Brazilian actor, comedian, writer and reporter

Oscar Francisco de Moraes Junior, better known by his stage name, Oscar Filho born August 22, 1978, in Atibaia is a Brazilian TV presenter, reporter, actor, comedian, writer and businessperson. In humor since 2003, he is recognized as one of the forerunners of the stand-up comedy movement in Brazil in 2005, founding the Clube da Comédia Stand-up, responsible for the initial movement in São Paulo, Brazil.
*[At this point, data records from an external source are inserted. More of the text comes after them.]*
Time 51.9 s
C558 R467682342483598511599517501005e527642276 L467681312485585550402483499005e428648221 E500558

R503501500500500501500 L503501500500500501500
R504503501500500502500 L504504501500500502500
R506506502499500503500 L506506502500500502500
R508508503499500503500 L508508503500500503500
He debuted his stand-up solo, Putz Grill... in 2008, running for 11 years and even released it on an album in 2020. In addition to having participated in numerous programs and documentaries about stand-up on TV and the internet. He wrote his first book, Autobiografia Não Autorizada in 2014 with a preface by Danilo Gentili which gave rise to his second stand-up solo entitled Alto - Biografia Não Autorizada in 2020.

He debuted on TV in 2008 with the show CQC-Custe o Que Custar, on Band. In closed channels, he did a stand-up special for Comedy Central, participated in the survival reality show Desafio Celebridades on Discovery Channel and sitcoms on channel Multishow as Aí Eu Vi Vantagem and four seasons of Xilindró. Back on open TV, he participated in the program Tá no Ar, on Globo, of the fourth season of Dancing Brasil on Record, of the documentary series Era Uma Vez Uma História on Band and co-presented the Programa da Maisa on SBT and Fox Channel. In 2022 the filming of the film Escola de Quebrada ended produced by Paramount+ and KondZilla and the series Marcelo Marmelo Martelo produced by Paramount+.